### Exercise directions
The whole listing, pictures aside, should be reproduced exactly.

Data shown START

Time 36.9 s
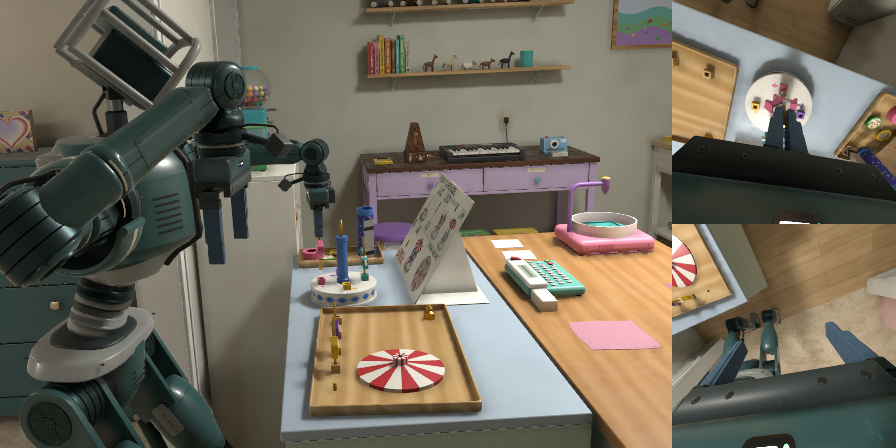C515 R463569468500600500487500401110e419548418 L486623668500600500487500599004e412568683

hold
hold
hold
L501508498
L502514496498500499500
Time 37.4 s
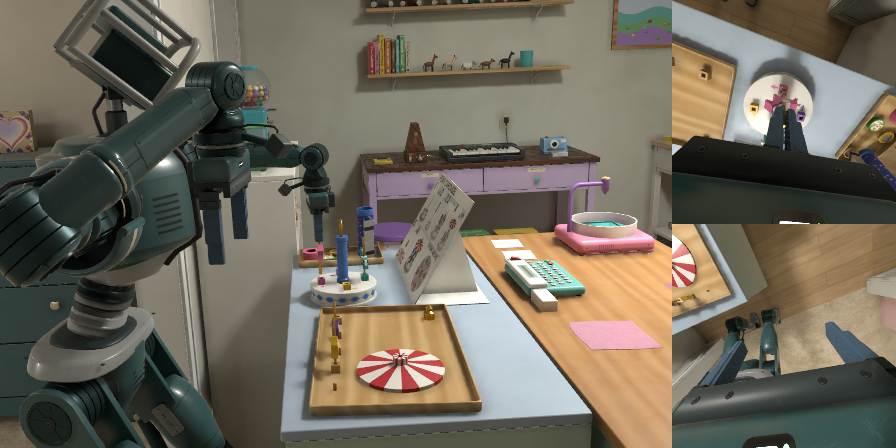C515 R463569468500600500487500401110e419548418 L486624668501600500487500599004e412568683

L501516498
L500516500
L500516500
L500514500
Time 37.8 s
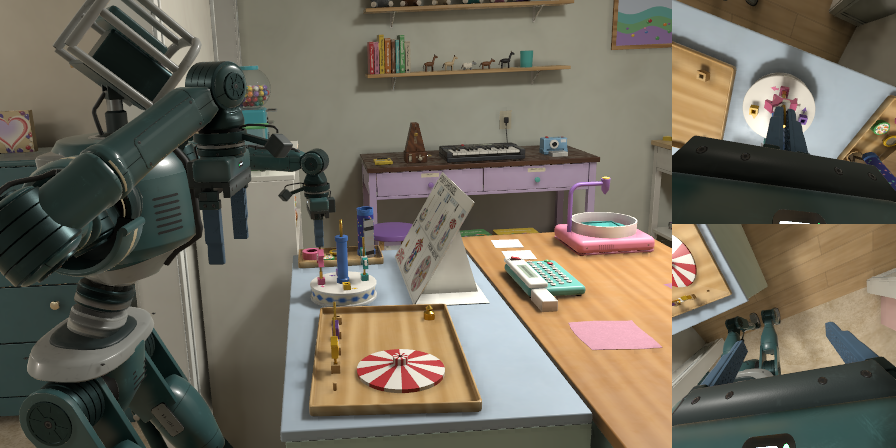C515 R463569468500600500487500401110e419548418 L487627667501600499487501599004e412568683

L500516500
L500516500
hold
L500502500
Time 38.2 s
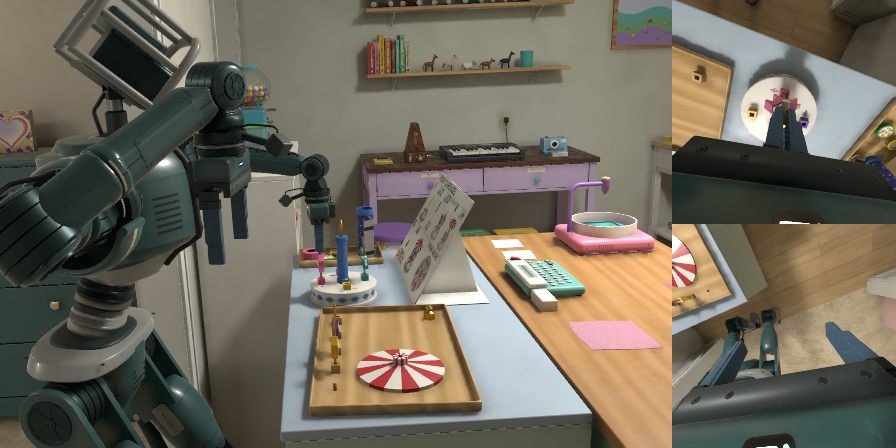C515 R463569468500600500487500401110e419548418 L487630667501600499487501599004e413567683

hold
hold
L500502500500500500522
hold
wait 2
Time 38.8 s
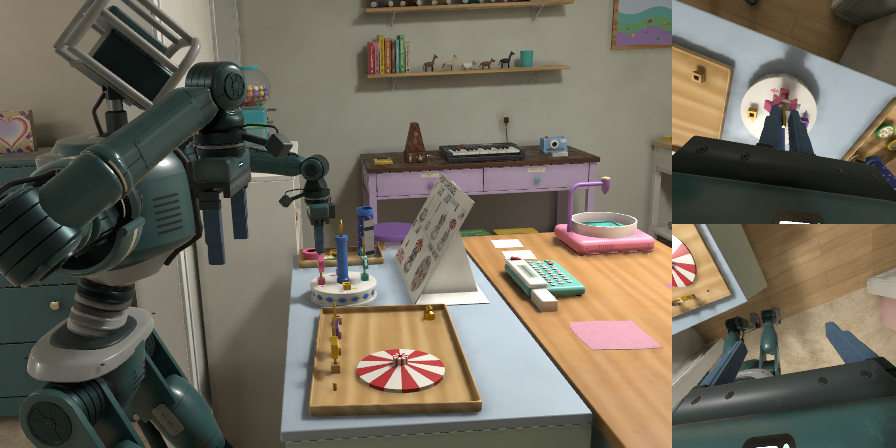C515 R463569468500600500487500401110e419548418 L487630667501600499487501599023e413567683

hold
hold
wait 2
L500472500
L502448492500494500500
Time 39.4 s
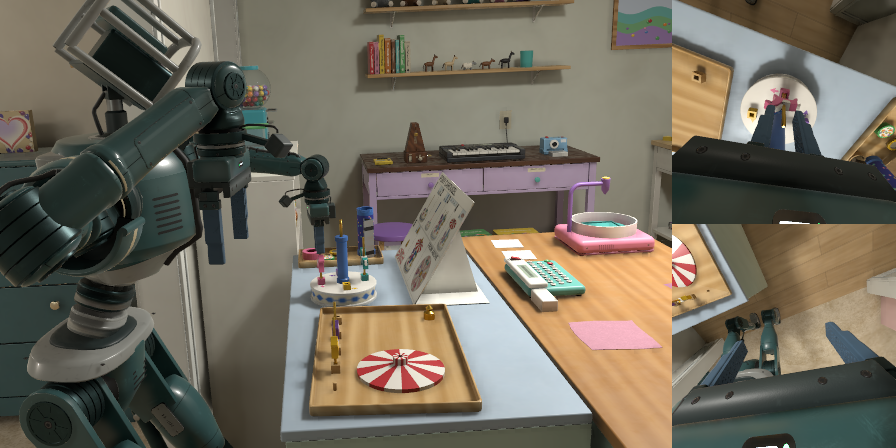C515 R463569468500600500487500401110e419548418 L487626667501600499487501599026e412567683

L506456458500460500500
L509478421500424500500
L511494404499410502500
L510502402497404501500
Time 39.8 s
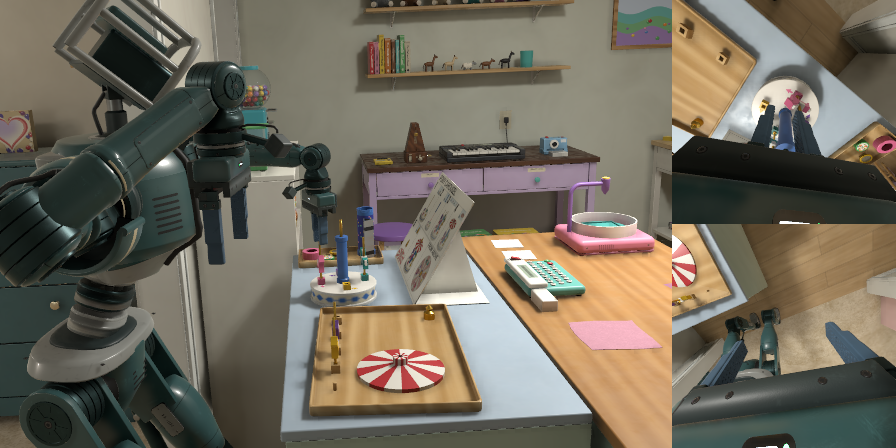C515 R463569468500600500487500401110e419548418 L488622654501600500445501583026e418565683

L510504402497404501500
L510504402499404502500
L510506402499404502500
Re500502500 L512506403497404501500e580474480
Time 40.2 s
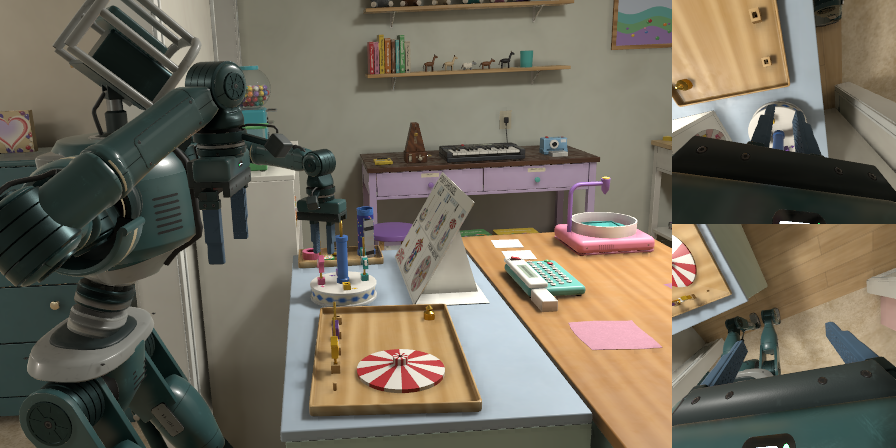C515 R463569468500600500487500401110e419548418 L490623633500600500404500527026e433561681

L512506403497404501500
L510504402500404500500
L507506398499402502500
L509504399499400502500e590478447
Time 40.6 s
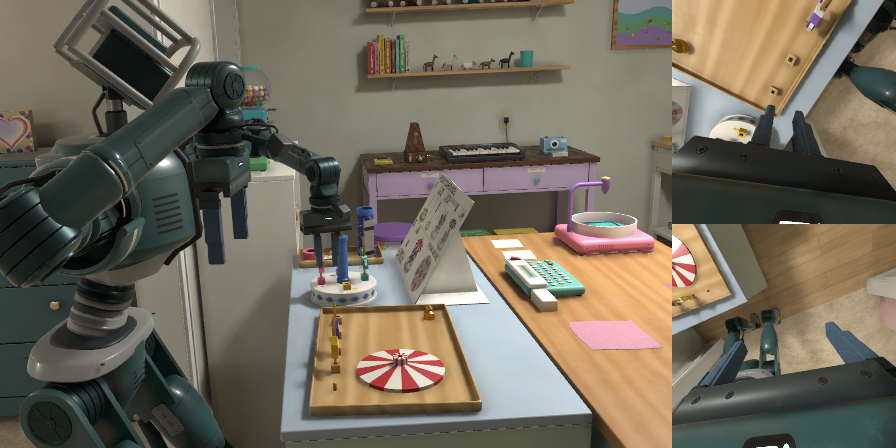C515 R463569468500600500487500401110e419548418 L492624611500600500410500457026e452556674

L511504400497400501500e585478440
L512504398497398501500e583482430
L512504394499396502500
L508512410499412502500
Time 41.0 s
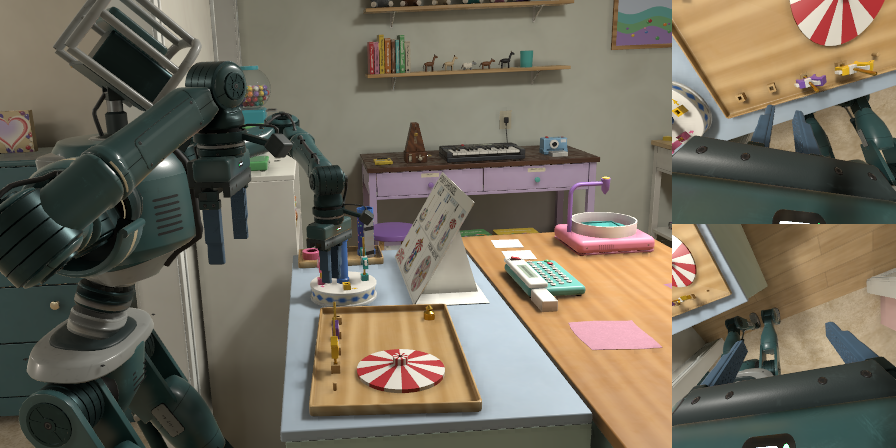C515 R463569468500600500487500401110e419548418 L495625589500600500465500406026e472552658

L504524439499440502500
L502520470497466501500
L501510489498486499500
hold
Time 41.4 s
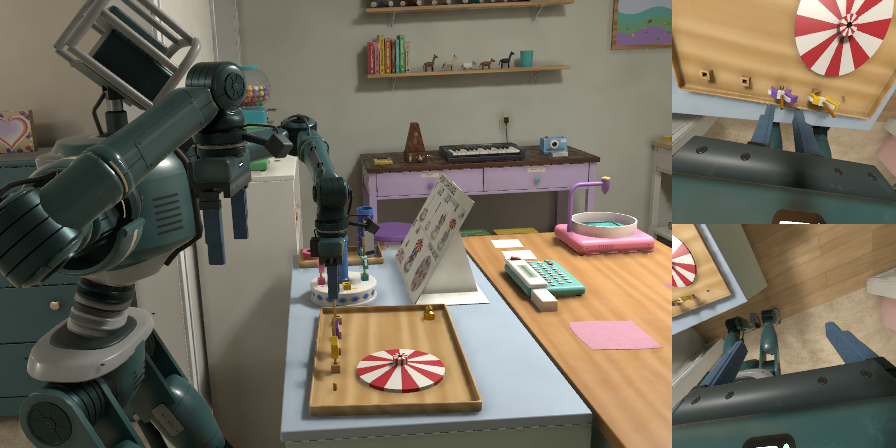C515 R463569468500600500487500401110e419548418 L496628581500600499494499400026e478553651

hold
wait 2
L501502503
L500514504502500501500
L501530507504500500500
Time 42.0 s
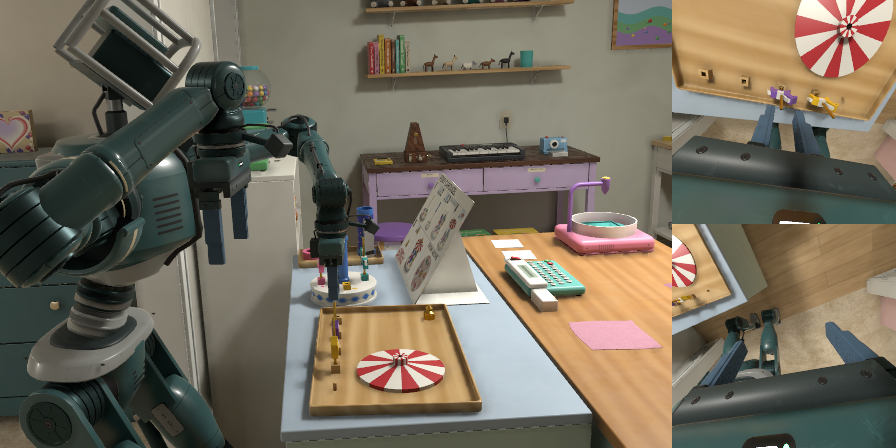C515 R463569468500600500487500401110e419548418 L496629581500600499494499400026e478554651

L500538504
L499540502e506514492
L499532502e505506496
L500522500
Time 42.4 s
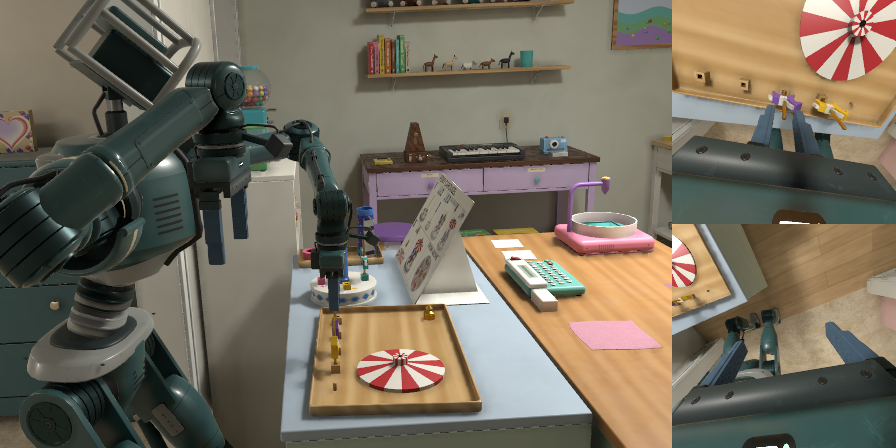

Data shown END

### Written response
Time 36.9 s
C515 R463569468500600500487500401110e419548418 L486623668500600500487500599004e412568683

hold
hold
hold
L501508498
L502514496498500499500
Time 37.4 s
C515 R463569468500600500487500401110e419548418 L486624668501600500487500599004e412568683

L501516498
L500516500
L500516500
L500514500
Time 37.8 s
C515 R463569468500600500487500401110e419548418 L487627667501600499487501599004e412568683

L500516500
L500516500
hold
L500502500
Time 38.2 s
C515 R463569468500600500487500401110e419548418 L487630667501600499487501599004e413567683

hold
hold
L500502500500500500522
hold
wait 2
Time 38.8 s
C515 R463569468500600500487500401110e419548418 L487630667501600499487501599023e413567683

hold
hold
wait 2
L500472500
L502448492500494500500
Time 39.4 s
C515 R463569468500600500487500401110e419548418 L487626667501600499487501599026e412567683

L506456458500460500500
L509478421500424500500
L511494404499410502500
L510502402497404501500
Time 39.8 s
C515 R463569468500600500487500401110e419548418 L488622654501600500445501583026e418565683

L510504402497404501500
L510504402499404502500
L510506402499404502500
Re500502500 L512506403497404501500e580474480
Time 40.2 s
C515 R463569468500600500487500401110e419548418 L490623633500600500404500527026e433561681

L512506403497404501500
L510504402500404500500
L507506398499402502500
L509504399499400502500e590478447
Time 40.6 s
C515 R463569468500600500487500401110e419548418 L492624611500600500410500457026e452556674

L511504400497400501500e585478440
L512504398497398501500e583482430
L512504394499396502500
L508512410499412502500
Time 41.0 s
C515 R463569468500600500487500401110e419548418 L495625589500600500465500406026e472552658

L504524439499440502500
L502520470497466501500
L501510489498486499500
hold
Time 41.4 s
C515 R463569468500600500487500401110e419548418 L496628581500600499494499400026e478553651

hold
wait 2
L501502503
L500514504502500501500
L501530507504500500500
Time 42.0 s
C515 R463569468500600500487500401110e419548418 L496629581500600499494499400026e478554651

L500538504
L499540502e506514492
L499532502e505506496
L500522500
Time 42.4 s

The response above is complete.